The effort to move off these systems is not a casual event, even for those staying in the Informatica ecosystem. There is automation to help, but still, these are real projects with big teams getting it done. Rocking the boat with an acquisition is coming at a sensitive time.
Who Would Win
One thing that was pretty hard to ignore was the massive uptick in Business Objects sales when SAP acquired them. The real winners there were the sales reps. I would suspect the same would be the case for Salesforce Reps. That initial glut smoothed out as the lines between BusinessObjects and SAP vanished.
Customers who are all-in on both platforms will surely be well-serviced with better support for data management edge cases related to Salesforce. While this might come at the expense of stronger support for other systems, the low-hanging fruit will prove too tempting.
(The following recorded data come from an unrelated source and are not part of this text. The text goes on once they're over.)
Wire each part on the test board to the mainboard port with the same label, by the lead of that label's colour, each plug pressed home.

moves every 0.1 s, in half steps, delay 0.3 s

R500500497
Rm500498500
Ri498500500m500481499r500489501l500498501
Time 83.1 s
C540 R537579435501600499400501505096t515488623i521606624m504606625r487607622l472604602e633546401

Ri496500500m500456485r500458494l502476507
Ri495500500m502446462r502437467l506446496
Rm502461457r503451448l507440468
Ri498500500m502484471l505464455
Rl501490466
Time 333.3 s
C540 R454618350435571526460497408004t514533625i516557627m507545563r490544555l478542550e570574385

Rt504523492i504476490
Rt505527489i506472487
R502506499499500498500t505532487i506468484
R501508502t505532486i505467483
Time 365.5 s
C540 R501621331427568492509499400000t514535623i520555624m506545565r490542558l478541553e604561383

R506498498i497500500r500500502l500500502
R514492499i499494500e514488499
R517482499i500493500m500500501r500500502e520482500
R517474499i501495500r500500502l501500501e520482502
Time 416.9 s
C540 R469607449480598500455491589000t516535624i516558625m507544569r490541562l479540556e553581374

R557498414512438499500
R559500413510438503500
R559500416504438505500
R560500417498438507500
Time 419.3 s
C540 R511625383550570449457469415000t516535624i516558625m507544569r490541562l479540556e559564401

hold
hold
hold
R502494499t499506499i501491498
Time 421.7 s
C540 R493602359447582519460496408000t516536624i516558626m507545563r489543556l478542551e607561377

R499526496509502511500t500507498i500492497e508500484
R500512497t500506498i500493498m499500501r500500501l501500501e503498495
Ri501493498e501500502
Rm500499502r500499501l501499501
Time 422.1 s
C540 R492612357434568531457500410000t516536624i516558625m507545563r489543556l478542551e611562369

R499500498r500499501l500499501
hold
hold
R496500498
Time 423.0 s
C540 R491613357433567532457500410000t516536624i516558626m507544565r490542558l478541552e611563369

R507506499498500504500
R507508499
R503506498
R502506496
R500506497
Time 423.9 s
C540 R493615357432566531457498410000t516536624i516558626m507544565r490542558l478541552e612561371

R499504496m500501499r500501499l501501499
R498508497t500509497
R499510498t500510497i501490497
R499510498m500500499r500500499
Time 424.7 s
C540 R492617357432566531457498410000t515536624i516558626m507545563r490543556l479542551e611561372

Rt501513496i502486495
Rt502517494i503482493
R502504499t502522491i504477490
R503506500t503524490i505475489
PySpark and SQL may be the real winners, as large organizations seem to be tempted to adopt these languages as replacements for visual data workflows. The reluctance to touch the back-end code, is driving interest in ironclad ways of never having to touch it again. With all the cloud vendors supporting these standards, the temptation to move to such is very real.
The case for acquiring a Data-to-Information platform is very narrow. If Salesforce moves forward with the acquisition, at the very least this whitepaper can serve as an awareness of the forces that will be tugging post-acquisition.